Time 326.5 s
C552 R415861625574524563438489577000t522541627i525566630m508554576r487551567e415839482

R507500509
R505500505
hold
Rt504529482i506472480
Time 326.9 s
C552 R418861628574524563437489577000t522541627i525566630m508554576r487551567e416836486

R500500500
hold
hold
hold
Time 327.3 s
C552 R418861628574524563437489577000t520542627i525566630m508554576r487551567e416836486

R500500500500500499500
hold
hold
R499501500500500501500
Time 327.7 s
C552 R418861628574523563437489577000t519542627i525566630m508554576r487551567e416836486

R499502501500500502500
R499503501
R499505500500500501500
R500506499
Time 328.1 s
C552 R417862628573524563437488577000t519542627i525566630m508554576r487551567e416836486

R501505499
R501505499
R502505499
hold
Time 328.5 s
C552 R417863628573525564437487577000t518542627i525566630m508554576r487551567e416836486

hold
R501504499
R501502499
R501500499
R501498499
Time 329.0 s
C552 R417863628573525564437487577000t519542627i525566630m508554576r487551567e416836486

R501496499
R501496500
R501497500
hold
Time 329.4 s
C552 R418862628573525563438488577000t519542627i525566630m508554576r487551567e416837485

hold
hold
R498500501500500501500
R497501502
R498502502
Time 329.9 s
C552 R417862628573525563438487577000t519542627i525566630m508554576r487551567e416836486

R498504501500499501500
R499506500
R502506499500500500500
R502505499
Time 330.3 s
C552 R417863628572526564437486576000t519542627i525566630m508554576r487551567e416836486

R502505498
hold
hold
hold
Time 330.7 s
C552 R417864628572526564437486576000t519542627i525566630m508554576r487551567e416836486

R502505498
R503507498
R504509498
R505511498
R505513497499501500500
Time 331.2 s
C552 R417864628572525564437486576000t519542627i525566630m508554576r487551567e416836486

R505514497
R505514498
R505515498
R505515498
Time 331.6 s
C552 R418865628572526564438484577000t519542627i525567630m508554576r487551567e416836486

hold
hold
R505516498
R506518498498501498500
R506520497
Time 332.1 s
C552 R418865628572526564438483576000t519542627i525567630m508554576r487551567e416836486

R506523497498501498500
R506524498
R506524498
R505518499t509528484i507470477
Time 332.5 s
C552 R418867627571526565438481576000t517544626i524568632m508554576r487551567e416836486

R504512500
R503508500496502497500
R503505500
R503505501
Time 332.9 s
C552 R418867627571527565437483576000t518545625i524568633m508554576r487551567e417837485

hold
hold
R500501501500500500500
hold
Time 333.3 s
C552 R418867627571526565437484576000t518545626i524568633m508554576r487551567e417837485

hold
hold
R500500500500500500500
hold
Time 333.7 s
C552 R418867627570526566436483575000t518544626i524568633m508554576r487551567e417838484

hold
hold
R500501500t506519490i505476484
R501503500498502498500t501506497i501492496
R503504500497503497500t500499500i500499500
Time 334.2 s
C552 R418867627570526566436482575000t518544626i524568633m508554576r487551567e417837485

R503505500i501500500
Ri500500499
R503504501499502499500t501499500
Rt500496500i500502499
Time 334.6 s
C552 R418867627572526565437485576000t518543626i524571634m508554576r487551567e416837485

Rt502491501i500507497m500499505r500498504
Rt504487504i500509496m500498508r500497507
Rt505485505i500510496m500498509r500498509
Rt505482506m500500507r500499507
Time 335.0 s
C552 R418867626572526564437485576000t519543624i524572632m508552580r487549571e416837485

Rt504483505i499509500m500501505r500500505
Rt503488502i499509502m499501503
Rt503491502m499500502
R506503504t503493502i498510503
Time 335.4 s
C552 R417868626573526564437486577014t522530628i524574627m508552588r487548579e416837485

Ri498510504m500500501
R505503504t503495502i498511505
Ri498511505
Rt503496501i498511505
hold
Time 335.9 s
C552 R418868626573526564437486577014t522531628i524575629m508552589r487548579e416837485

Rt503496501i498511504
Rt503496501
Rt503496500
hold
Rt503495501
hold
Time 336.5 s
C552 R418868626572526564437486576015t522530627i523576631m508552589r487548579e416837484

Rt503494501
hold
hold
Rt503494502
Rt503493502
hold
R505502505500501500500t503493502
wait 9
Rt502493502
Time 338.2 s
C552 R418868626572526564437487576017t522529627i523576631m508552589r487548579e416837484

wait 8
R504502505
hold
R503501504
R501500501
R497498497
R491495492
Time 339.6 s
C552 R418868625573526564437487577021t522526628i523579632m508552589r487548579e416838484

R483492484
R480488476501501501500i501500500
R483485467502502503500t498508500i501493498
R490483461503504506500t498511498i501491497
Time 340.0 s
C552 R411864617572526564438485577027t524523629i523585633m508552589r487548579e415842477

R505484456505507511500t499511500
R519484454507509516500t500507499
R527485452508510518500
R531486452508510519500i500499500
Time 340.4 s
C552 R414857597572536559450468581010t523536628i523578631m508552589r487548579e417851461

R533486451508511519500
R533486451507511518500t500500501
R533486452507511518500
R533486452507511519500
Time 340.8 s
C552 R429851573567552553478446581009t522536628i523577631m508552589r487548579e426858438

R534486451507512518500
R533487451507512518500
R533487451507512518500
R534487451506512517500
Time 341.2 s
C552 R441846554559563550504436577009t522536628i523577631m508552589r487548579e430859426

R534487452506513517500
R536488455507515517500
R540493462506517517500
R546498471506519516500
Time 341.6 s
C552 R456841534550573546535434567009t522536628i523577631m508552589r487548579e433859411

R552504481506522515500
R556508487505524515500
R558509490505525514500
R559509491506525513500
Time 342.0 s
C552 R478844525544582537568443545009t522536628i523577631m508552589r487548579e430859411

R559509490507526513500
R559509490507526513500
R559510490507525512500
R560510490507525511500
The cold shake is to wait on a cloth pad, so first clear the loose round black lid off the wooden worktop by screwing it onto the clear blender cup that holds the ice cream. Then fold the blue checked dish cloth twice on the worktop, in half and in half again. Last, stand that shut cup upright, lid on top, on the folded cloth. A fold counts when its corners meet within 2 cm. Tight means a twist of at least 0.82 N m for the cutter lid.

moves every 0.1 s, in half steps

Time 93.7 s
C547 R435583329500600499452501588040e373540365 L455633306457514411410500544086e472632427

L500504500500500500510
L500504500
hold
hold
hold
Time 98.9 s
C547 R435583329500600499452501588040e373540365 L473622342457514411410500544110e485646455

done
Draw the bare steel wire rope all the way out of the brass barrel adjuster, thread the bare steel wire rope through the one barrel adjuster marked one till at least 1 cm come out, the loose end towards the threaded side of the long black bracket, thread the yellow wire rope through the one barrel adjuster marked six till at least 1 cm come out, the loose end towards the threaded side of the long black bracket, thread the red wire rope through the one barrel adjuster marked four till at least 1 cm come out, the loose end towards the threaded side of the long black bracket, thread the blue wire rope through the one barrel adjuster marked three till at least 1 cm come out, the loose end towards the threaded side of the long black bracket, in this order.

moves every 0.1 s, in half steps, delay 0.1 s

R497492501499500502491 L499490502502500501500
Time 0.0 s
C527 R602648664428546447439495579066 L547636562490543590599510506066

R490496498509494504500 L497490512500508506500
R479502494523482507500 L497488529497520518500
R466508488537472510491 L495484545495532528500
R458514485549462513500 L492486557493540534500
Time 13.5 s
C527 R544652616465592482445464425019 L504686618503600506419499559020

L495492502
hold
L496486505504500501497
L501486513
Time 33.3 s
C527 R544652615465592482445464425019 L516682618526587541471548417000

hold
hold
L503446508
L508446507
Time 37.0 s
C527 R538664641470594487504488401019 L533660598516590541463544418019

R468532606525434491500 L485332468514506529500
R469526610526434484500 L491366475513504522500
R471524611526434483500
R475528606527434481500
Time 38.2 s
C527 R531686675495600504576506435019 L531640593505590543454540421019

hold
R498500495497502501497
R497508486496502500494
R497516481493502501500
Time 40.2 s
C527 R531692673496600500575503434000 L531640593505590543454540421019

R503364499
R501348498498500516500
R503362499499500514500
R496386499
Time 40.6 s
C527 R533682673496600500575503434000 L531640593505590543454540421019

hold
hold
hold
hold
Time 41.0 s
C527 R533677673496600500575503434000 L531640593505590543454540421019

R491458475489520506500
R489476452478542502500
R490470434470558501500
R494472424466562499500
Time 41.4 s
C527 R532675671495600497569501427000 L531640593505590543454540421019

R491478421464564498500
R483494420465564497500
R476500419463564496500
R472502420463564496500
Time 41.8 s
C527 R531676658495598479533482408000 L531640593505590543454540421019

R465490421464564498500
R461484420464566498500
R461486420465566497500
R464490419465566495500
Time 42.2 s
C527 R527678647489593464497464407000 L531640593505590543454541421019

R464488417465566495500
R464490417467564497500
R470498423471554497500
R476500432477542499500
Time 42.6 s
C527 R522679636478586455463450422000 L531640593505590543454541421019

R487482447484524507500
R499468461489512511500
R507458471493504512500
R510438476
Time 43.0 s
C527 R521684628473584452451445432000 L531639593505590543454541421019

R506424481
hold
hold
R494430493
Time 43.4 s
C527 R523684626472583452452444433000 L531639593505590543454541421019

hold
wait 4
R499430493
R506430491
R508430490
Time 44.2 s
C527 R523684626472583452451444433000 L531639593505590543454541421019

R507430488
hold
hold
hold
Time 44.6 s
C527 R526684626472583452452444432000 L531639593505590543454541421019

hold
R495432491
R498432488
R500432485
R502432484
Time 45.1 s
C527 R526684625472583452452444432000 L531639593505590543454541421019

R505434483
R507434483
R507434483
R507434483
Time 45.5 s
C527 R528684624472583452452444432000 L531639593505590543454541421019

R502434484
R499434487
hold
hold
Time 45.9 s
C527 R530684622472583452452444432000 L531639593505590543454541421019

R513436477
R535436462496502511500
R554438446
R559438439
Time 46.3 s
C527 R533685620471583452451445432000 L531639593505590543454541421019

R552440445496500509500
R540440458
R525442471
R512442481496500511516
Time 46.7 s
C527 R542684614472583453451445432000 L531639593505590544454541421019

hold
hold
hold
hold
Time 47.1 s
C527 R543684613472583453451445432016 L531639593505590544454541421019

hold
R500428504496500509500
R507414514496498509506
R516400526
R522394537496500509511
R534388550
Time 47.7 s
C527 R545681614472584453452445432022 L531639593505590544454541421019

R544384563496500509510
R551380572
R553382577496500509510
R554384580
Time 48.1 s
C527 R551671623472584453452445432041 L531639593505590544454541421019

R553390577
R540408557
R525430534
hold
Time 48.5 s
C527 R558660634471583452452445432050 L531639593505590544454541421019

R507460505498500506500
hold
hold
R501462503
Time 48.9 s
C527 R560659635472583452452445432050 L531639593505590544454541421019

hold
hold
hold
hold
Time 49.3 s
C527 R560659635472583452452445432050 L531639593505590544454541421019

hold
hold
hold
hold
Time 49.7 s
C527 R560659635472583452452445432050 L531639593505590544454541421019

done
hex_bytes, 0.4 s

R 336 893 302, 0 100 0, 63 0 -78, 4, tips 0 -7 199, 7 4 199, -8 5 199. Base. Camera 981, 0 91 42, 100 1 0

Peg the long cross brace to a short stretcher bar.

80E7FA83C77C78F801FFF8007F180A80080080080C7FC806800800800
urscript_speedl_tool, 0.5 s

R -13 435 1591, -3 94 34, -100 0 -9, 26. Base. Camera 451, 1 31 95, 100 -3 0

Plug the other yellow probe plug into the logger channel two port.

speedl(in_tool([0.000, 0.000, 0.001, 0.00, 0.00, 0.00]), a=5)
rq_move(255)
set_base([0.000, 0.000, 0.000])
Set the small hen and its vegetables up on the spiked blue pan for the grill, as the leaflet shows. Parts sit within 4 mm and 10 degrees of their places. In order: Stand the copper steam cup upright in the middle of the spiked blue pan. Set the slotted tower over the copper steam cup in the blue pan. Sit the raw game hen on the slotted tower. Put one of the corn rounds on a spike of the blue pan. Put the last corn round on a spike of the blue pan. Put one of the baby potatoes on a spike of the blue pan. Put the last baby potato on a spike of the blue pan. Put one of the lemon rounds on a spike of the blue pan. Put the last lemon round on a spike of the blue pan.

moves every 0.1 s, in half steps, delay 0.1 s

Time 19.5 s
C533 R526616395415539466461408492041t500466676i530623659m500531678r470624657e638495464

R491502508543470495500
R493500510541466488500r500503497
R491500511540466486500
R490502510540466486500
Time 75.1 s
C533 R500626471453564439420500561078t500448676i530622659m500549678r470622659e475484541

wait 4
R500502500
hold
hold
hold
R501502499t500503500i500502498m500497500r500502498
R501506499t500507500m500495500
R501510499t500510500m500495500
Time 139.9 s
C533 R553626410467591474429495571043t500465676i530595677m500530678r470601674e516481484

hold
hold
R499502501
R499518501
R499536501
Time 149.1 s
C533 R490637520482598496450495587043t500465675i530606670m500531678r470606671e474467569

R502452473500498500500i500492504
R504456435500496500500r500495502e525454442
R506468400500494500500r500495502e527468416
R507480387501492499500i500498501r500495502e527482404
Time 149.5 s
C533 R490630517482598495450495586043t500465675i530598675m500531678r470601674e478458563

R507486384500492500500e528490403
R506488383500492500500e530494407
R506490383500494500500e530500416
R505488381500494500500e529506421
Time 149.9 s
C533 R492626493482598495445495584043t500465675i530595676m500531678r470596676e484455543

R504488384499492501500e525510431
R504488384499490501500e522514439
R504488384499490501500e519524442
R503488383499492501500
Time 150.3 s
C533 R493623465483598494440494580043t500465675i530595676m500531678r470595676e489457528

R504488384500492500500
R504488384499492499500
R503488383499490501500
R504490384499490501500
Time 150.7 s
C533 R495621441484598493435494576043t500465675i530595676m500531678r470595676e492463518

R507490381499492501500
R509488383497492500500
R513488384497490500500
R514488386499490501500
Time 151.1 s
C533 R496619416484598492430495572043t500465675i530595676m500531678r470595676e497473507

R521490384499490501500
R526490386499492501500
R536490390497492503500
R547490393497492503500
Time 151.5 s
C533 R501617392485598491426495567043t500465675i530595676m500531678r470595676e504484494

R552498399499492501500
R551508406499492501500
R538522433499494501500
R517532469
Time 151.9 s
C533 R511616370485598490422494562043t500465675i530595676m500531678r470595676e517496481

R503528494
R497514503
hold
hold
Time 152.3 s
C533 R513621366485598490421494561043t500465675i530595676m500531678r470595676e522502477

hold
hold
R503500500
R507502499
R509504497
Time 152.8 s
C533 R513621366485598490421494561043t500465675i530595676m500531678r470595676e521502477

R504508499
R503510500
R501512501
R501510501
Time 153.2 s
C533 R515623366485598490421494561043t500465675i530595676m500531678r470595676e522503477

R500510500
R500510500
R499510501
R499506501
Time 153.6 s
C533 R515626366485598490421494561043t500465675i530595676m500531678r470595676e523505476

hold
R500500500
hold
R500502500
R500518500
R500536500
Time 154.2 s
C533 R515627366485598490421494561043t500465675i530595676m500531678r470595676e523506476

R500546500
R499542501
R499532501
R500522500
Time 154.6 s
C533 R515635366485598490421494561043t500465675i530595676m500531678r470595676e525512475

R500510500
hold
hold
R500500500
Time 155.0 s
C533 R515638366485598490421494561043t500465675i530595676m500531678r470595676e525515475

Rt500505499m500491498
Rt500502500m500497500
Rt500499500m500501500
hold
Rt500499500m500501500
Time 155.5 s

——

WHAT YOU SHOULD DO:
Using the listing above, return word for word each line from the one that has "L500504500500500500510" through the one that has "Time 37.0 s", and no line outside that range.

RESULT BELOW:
L500504500500500500510
L500504500
hold
hold
hold
Time 98.9 s
C547 R435583329500600499452501588040e373540365 L473622342457514411410500544110e485646455

done
Draw the bare steel wire rope all the way out of the brass barrel adjuster, thread the bare steel wire rope through the one barrel adjuster marked one till at least 1 cm come out, the loose end towards the threaded side of the long black bracket, thread the yellow wire rope through the one barrel adjuster marked six till at least 1 cm come out, the loose end towards the threaded side of the long black bracket, thread the red wire rope through the one barrel adjuster marked four till at least 1 cm come out, the loose end towards the threaded side of the long black bracket, thread the blue wire rope through the one barrel adjuster marked three till at least 1 cm come out, the loose end towards the threaded side of the long black bracket, in this order.

moves every 0.1 s, in half steps, delay 0.1 s

R497492501499500502491 L499490502502500501500
Time 0.0 s
C527 R602648664428546447439495579066 L547636562490543590599510506066

R490496498509494504500 L497490512500508506500
R479502494523482507500 L497488529497520518500
R466508488537472510491 L495484545495532528500
R458514485549462513500 L492486557493540534500
Time 13.5 s
C527 R544652616465592482445464425019 L504686618503600506419499559020

L495492502
hold
L496486505504500501497
L501486513
Time 33.3 s
C527 R544652615465592482445464425019 L516682618526587541471548417000

hold
hold
L503446508
L508446507
Time 37.0 s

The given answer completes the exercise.